Screenshot_20190908_101232

 

Perhaps a week ago I might have agreed, but what is our conscience but the the fruit of our perception. Having seen what the Wyrd sister did to the Sergeant’s daughter in front of him, and their willingness to let this innocent die without compassion… nature by its very nature knows not pity, knows not remorse, knows not empathy and knows not the value of a life.

Screenshot_20190908_103716

Perhaps these wilds are in need of a gardener after-all.

 

S.K

435. The Viridian Sentinel

To most of Tamriel the Viridian Sentinel is little more then a fairy tale Bretons tell their children to help them sleep at night.
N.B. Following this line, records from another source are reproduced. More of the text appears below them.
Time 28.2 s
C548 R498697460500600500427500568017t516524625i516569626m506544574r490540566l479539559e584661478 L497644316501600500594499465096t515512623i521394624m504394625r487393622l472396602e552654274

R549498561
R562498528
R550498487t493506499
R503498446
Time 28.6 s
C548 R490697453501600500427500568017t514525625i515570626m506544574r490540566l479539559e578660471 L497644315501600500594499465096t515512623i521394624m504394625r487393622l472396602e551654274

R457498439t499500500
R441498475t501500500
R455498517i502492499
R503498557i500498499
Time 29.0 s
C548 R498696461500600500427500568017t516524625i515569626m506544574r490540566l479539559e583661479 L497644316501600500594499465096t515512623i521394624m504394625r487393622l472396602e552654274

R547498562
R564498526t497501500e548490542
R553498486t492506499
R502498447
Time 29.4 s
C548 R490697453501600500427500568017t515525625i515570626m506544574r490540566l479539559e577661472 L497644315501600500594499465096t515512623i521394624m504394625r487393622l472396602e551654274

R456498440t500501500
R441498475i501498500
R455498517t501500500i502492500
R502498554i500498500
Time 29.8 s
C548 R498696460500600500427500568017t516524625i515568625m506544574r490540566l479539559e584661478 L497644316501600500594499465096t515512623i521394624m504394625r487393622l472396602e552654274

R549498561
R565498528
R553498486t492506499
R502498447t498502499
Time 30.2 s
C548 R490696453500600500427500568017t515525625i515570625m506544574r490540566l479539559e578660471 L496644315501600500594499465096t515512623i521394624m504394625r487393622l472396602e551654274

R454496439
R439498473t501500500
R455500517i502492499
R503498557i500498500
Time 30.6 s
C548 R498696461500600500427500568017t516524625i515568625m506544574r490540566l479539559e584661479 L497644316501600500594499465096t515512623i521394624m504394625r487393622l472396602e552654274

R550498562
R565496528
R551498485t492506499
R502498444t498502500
But to the peoples of Northern Bangkorai, he is very much a living guardian that walks amongst the trees to keep the wilds at bay.

Screenshot_20190908_093239

Whilst the Sentinel guards the people from the wilds, it is the Wyrd Sisters who guard the wilds from the people. As such the two share little trust and there is a constant tension, a silent conflict that only an ancient pact keeps in check.

Screenshot_20190908_094601

Yet when the Sentinel uses the power of the forest to save the life of a girl, the Sisters consider the pact broken, and as the guardians power begins to wane, the wilds are gathering upon the forest edge… watching and waiting.

S.K

434. The Spriggan’s lament

Screenshot_20190908_092013

I tread soft, for the flowers are at my feet,
I bend low, for leaves hanging upon the bough;
gentle pollen, like incense breathed upon air so sweet,
grass, thicket, tree and bush, I protect and endow.
To man I am a vision, or perhaps a waking dream,
I hath my hiding places among a thousand trees;
across meadow, up hill, and over still stream,
guarding shoots yet to dance upon summers breeze.

Yet from taproot to bark, I feel only regret,
that our saplings and seedlings never have known;
where our bowers once blossomed, and now I fret,
that this dance be our last, before we are stone.
Grass, thicket, tree and bush, I protect and endow,
gentle pollen, like incense breathed upon air so sweet;
I bend low, for leaves hanging upon the bough,
I tread soft, for the flowers are at my feet.

S.K

433. The Wyrd camp

Of the Wyrd sisters nothing can be certain.

At a Wyress camp in the Viridian Woods I am welcomed to the forest, but am also warned that the creatures of the forest are neither enemies nor friends, but only hunters and prey.

These Wyrd sisters claim to speak for the forest as they see themselves as not just its guardians, but as being ‘of the forest’ itself. Indeed they claim direct lineage from the Ehlnofey, and that it was Y’ffre who charged them to become the wardens of nature. Yet some locals accuse them of witchery, and of worshipping the daedric prince Hircine.

Perhaps this is just the visible Wyrd, the guards of the forest edge as it were. For all I see here in this sparse camp are strong young women, no sign of children, no elderly, no men. Most ignore my questions, but the few who are open to talking of their past tell of being born in cities and towns, of being rescued and brought up in the wilds by their sisters. These Wyrd sisters are an enigma, do they worship the forest, protect it, or are they indeed part of it?

Nature is full of mysteries, of awe, of grace and of wonder, and the Wyrd are certainly that.